Droht die Besteuerung von Veräußerungsgewinnen aus Streubesitzbeteiligungen?

Denn gerade im Venture Capital-Bereich ist regelmäßig nicht mit Dividendenzahlungen zu rechnen, und eine Erfolgsbeteiligung findet ausschließlich über den Veräußerungsgewinn beim Exit statt. Schlägt nun der Fiskus hier zukünftig stärker zu, steht wohl für viele Investoren der Standort Deutschland auf dem Prüfstand.
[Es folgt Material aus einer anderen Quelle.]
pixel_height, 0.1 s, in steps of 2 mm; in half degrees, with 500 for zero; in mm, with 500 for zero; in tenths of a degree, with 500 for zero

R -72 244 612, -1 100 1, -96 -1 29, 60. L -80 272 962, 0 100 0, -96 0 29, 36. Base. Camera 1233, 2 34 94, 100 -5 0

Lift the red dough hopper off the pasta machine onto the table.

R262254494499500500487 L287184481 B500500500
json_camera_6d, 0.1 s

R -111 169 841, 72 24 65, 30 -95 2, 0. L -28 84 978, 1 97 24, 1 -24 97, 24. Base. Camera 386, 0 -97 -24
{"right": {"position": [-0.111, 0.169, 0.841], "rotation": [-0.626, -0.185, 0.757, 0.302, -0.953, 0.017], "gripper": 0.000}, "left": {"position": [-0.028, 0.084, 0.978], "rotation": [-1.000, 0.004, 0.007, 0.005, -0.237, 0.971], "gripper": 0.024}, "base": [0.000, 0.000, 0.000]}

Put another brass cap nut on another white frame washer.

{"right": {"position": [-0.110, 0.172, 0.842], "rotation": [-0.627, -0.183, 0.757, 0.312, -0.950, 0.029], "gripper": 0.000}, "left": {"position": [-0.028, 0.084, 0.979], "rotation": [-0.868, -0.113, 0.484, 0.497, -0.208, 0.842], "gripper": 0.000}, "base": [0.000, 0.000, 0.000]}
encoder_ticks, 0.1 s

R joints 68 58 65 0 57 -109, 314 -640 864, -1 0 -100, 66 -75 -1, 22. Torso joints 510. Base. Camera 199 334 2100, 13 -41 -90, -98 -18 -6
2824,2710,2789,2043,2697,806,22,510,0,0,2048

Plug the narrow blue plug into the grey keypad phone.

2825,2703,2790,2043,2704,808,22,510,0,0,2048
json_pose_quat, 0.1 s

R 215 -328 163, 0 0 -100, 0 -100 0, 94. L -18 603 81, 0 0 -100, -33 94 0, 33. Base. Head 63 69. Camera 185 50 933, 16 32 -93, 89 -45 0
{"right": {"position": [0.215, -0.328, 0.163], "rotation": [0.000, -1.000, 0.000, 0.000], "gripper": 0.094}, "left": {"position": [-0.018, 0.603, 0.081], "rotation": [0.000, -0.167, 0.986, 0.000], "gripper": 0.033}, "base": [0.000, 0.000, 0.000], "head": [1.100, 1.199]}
Gerade Business Angels werden ihr Engagement überdenken müssen, da sie selten als Lead-Investoren agieren und deshalb häufig unterhalb der Streubesitz-Quote liegen dürften.

Zum Hintergrund

Investieren Kapitalgesellschaften (Investoren) in andere Kapitalgesellschaften (Targets), so sind grundsätzlich Veräußerungsgewinne und Dividenden, die der Investor vom Target erhält, beim Investor im Ergebnis zu 95% steuerfrei. Bei einer Beteiligungsquote von weniger als 10% (gemessen jeweils zu Beginn des Kalenderjahrs, außer bei unterjährigen Erwerben von mindestens 10%igen Beteiligungen) erfolgt jedoch eine Besteuerung mit dem vollen Körperschaftsteuersatz (15% zzgl. SolZ) und Gewerbesteuer (7% bis 17,15%, je nach Gemeinde). Bei diesen als Streubesitz bezeichneten Beteiligungen wird also die im Ergebnis 95%ige Steuerbefreiung bei der Körperschaft- und Gewerbesteuer nicht gewährt. Die Regelung zu Streubesitzdividenden kam erst 2013 ins Gesetz. Veräußerungsgewinne aus Kapitalgesellschaftsbeteiligungen sind derzeit unabhängig von der Beteiligungshöhe auf Ebene der vereinnahmenden Kapitalgesellschaft steuerfrei, wobei 5% als nicht abziehbare Betriebsausgaben gelten. Im Ergebnis sind Veräußerungsgewinne deshalb für die veräußernde Kapitalgesellschaft zu 95% steuerfrei. Die Einführung einer Beteiligungsquote bedeutet für die Gesellschaft eine Steuerhöhung in entsprechender Höhe.

Das Problem

Bei Einführung des Halbeinkünfteverfahrens unter gleichzeitiger Abschaffung des Anrechnungsverfahrens wurde die Steuerfreistellung von Veräußerungsgewinnen und Dividenden bei Schachtelbeteiligungen von Kapitalgesellschaften vom Gesetzgeber als systemimmanent erklärt. Eine Steuererhöhung sollte damit gerade nicht verbunden sein. Diese Systematik hat der Gesetzgeber bereits zweimal aus rein fiskalischen Erwägungen durchbrochen: Bei Einführung der nicht als Werbungskosten abziehbaren 5%-Quote vom Veräußerungsgewinn auch für inländische Gesellschaften und bei Einführung einer Beteiligungsquote von 10% für Streubesitzdividenden. Sollte nun ein weiterer Systembruch hinzukommen, dürfte dies dem Investitionsstandort Deutschland massiv schaden. Deshalb ist nicht zu erwarten, dass die Steuereinnahmen den wirtschaftlichen Schaden ausgleichen werden. Auch benötigt im Vergleich mit anderen Ländern der deutsche Venture Capital-Standort dringend Wachstumsimpulse. Dies hatte auch die Bundesregierung erkannt und sich die Stärkung des Venture Capital-Standorts Deutschland auf die Fahnen und in den Koalitionsvertag geschrieben. Sollte es nun zu einer höheren Besteuerung von Streubesitzveräußerungsgewinnen kommen, ist dies so ziemlich das Gegenteil einer Stärkung des Investitionsstandorts Deutschland. Investitionen beruhen auf Vertrauen, gerade auch in die Steuerpolitik. Lassen Sie uns hoffen, dass die Regierungskoalition sich darauf besinnt.